On "latté" I don't know if it should be correct or not but it gets 40,000 Google hits even with language restricted to English only. Maybe it's based on a misconception like I've been reading here about "resumé" with just one accent. It's not hard to find examples - here it is in a British online newspaper:
I doubt that most people use a glottal stop in words such as reëlect. It is quite possible to differentiate two identical vowels without an intervening stop. A true glottal stop occurs in "uh-oh". In most pronunciations I've heard there's something much more like a "y" between two "e"/"i" sounds and something like a "w" between two "o"/"u" sounds. Perhaps some people use an actual glottal stop though - so I've left that in but qualified it.
Hippietrail 02:29, 30 Apr 2005 (UTC)
<Jun-Dai 02:44, 30 Apr 2005 (UTC)> Umlaut->diareses. Thanks for the correction (something felt wrong when I was typing that, but I wasn't sure what). As for latté, we should have a category for words like that--where the accent is added to indicate that the final e is pronounced, or to indicate that the word is a foreign borrowing, even though the accent doesn't exist in the foreign word from which it is borrowed (much like the bizarre pronunciation of lingerie, which bears little resemblance to French). In any case, latté doesn't exist in any dictionary I can find, and latte gets more than 20 times as many Google hits (in English-restricted results), so while it wouldn't be wrong to have an entry, I wouldn't exactly say that we are "missing" one, or that we need to have one. Seperately gets 573k Google hits, yet I wouldn't say that we are "missing" an entry on it (let's not even think about teh). More importantly, if we do decide to have an entry, we should definitely include mention of the fact that use of latté would be considered a misspelling or typographical error by most editors/professors.</Jun-Dai>
I don't have any sources to check the latte / latté thing. I can see that it's not spelled that way in Italian and the word doesn't exist in Spanish ("con leche") or French ("au lait"). It does seem to be part of some trend in English to "Frenchify" or "Europeanise" or "exoticise" certain kinds of words by retaining and even sometimes inventing accents.
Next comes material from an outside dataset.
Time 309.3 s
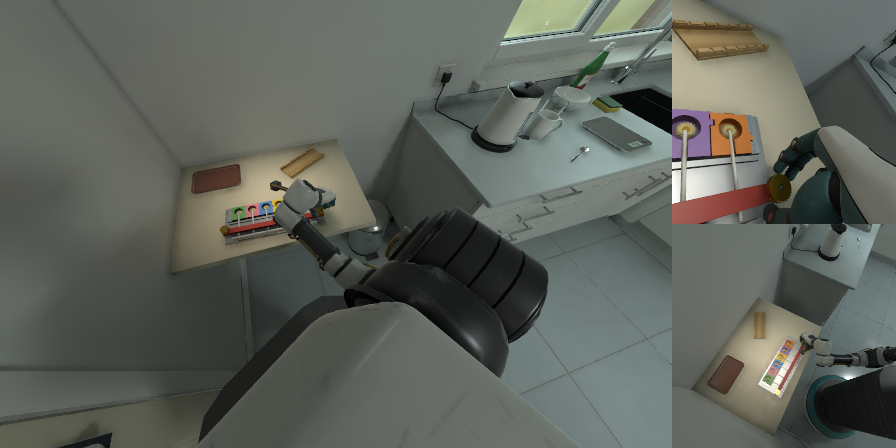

I would consider "café" an example of retaining the accent being retained for exotic appeal and "latté" could well be an example of inventing the accent for the same reason. This is all without research of course.
I wouldn't really compare it to the spello seperately or the typo teh. I'm pretty sure that in the case of "latté" the people really believe they are spelling it correctly - even that they are spelling it "very correctly". It's all very interesting though (-: — Hippietrail 01:35, 1 May 2005 (UTC)
<Jun-Dai 01:47, 1 May 2005 (UTC)> I agree that it is not the same as seperately or teh, but I think it's in the same murky territory, and a comparison can be made. Teh is obviously a typographical mistake that anyone would spot, seperately is an error that many would believe (sometimes tentatively, sometimes not) to be the correct spelling, but would almost certianly stand corrected if someone pulled out a dictionary. Latté is, I believe, a word that most people would stand corrected on (i.e., most people, having written it, would agree that the accent is erroneous - though many would require a dictionary before being convinced), but a handful would defend. It is by most standards a spelling error, whereas seperately is a spelling error by pretty much all standards. That's my opinion on the matter, anyhow ;-) </Jun-Dai>
I just did a quick test and MS Word's spellchecker gives the thumbs up to both latte and latté for Australian, UK, and US English. I haven't checked better dictionaries yet but thought you might be interested to know. — Hippietrail 07:23, 1 May 2005 (UTC)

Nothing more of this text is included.